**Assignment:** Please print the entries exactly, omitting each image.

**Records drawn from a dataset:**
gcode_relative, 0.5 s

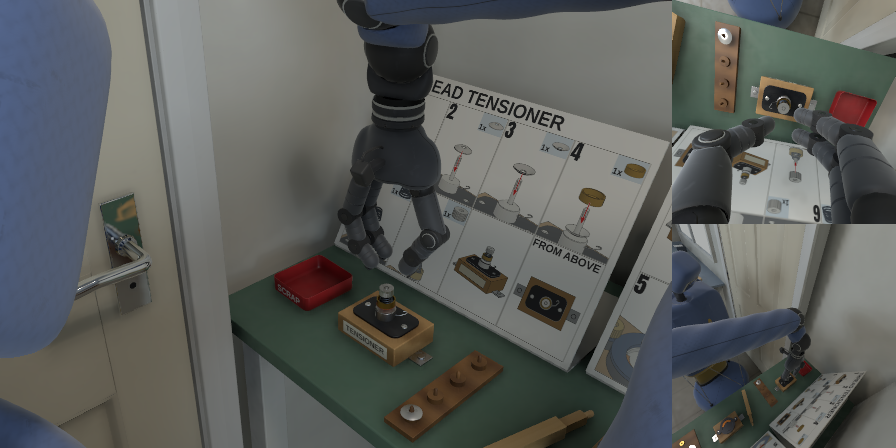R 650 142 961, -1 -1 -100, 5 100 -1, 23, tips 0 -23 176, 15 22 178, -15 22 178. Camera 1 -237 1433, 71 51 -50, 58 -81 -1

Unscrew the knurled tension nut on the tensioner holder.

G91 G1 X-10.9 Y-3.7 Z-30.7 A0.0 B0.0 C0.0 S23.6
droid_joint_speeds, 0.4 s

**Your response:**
gcode_relative, 0.5 s

R 650 142 961, -1 -1 -100, 5 100 -1, 23, tips 0 -23 176, 15 22 178, -15 22 178. Camera 1 -237 1433, 71 51 -50, 58 -81 -1

Unscrew the knurled tension nut on the tensioner holder.

G91 G1 X-10.9 Y-3.7 Z-30.7 A0.0 B0.0 C0.0 S23.6
droid_joint_speeds, 0.4 s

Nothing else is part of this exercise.